Part 25: Final Mixed Bag (High Probability Facts)
- Accounting Equation: Assets = Liabilities + Equity.
- Income: Revenue + Gains.
- Solvency: Ability to pay long-term debts.
- Liquidity: Ability to pay short-term debts.
- Capital Employed: Shareholder’s Funds + Long Term Debts.
- Net Worth: Assets – External Liabilities.
- Book Value: Cost – Accumulated Depreciation.
- Market Value: Price at which asset can be sold in open market.
- Scrap Value: Value of asset at end of useful life.
- Substance over Form: Economic reality is more important than legal form (e.g., Hire Purchase).
- Operating Cycle: Average time between acquiring materials and collecting cash from sales.
- Deferrals: Receipts/Payments recorded before they are earned/incurred (Prepaid exp).
- Accruals: Earned/Incurred but not yet recorded (Outstanding exp).
- Closing Stock Valuation: If Cost > NRV, value at NRV; If Cost < NRV, value at Cost.
- Profit prior to incorporation: Capital Profit (cannot be used for dividends).
- Calls-in-Advance: Shown under “Other Current Liabilities” in Balance Sheet.
- Contingent Liability examples: Guarantees given, Bills discounted but not matured.
- Statutory Books: Books required by law (Register of Members, Register of Charges).
- Window Dressing: Showing a better position than actual (Fraudulent).
- Secret Reserve: Showing a worse position than actual (Conservative/Fraudulent).
- Imprest System: Used for Petty Cash to maintain liquidity control.
- Bank Overdraft: Credit balance in Cash Book (Bank column).
- Dishonor of Cheque: Entry is reversed.
- Rebate: Reduction in price allowed for reasons other than credit terms (e.g., poor quality).
- Trade Discount: Deduction from list price; not recorded in books.
- Cash Discount: Deduction for early payment; recorded in books.
- Provisions: Charge against profit (Reduces Net Profit).
- Reserves: Appropriation of profit (Reduces Divisible Profit).
- Specific Reserve: Created for specific purpose (e.g., Workmen Compensation Fund).
- General Reserve: Free reserve for any purpose.
- Revenue Reserve: Created from normal operating profits.
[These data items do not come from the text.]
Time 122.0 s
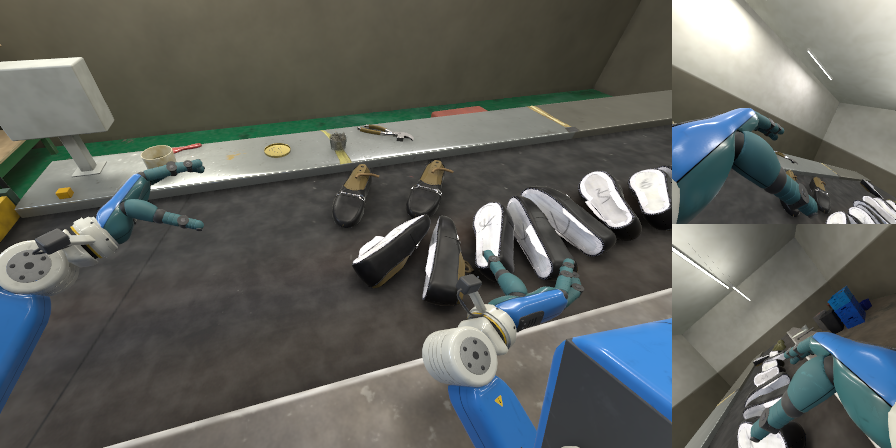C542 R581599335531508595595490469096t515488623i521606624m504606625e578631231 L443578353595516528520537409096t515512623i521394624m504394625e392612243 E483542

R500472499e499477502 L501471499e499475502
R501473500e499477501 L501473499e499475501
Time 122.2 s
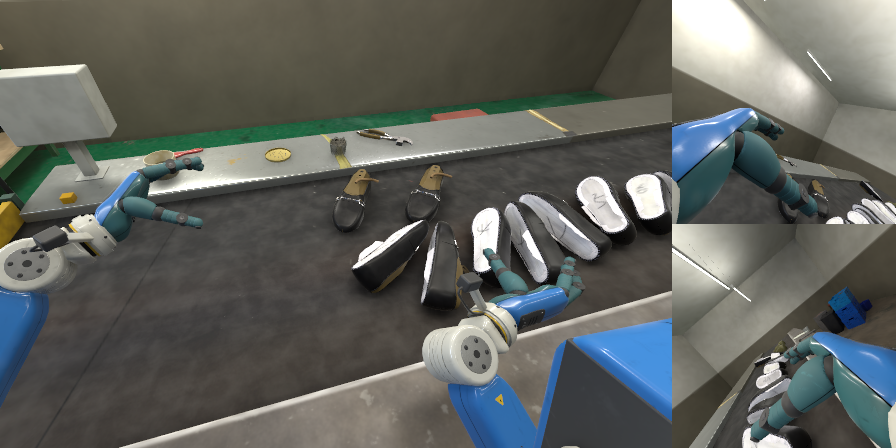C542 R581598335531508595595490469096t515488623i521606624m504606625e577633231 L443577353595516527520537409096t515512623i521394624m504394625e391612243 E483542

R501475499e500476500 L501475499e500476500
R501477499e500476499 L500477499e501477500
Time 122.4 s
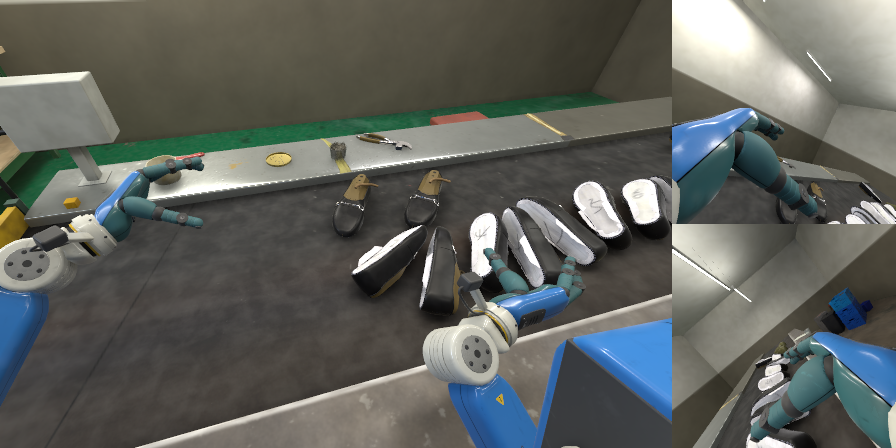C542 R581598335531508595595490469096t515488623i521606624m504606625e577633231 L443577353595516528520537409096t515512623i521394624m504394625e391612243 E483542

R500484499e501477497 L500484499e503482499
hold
- Capital Reserve: Created from capital profits (Sale of fixed asset).
- Drawing Power: Limit up to which money can be withdrawn from Cash Credit account (based on stock/debtors).
- Kiting: A fraud scheme using the “float” time of check clearing between two banks.
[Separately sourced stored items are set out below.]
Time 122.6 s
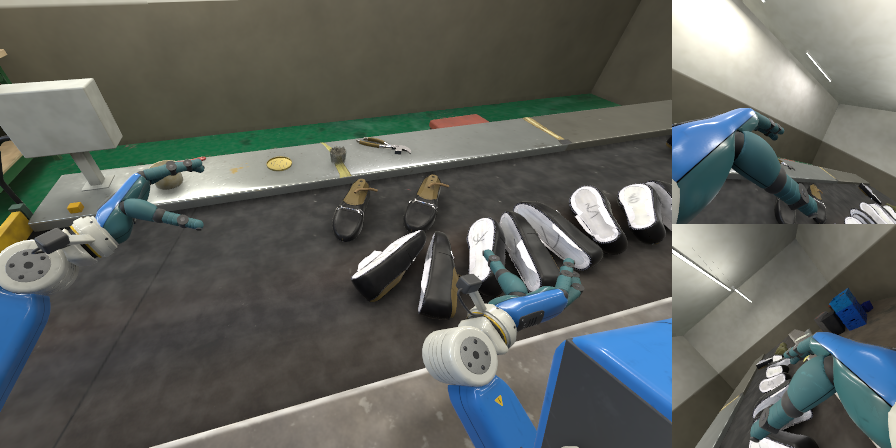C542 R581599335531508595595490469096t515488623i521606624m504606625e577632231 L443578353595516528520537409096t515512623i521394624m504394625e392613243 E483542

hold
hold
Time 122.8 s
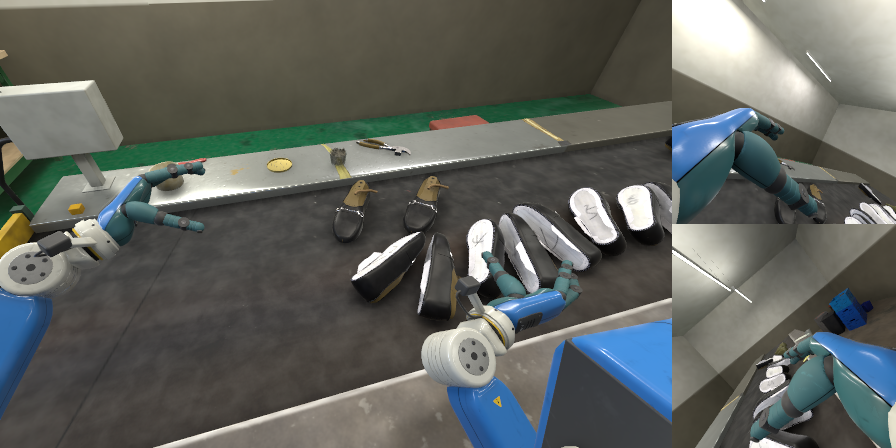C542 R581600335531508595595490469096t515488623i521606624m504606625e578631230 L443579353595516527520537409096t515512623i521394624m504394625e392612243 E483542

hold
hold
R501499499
- Casting Error: Error in totaling.
- Posting Error: Error in transferring from journal to ledger.
- Voucher: The primary evidence for recording a transaction.
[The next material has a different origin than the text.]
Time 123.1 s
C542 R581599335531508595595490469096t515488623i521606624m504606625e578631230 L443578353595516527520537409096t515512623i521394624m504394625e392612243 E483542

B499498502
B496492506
- Debit Note: Sent when returning goods to a supplier (Purchase Return).
- Credit Note: Sent when receiving returned goods from a customer (Sales Return).
- FOB (Free on Board): Seller pays costs until goods are on the ship; Buyer pays freight.
- CIF (Cost, Insurance, Freight): Seller pays all costs to destination port.
- Ex-dividend: Buyer of share does not get the upcoming dividend.
- Cum-dividend: Buyer gets the upcoming dividend (Price is usually higher).
- Blue Chip Companies: Large, well-established, financially sound companies.
- Auditor’s Lien: Right to retain client’s books if fees are unpaid (subject to conditions).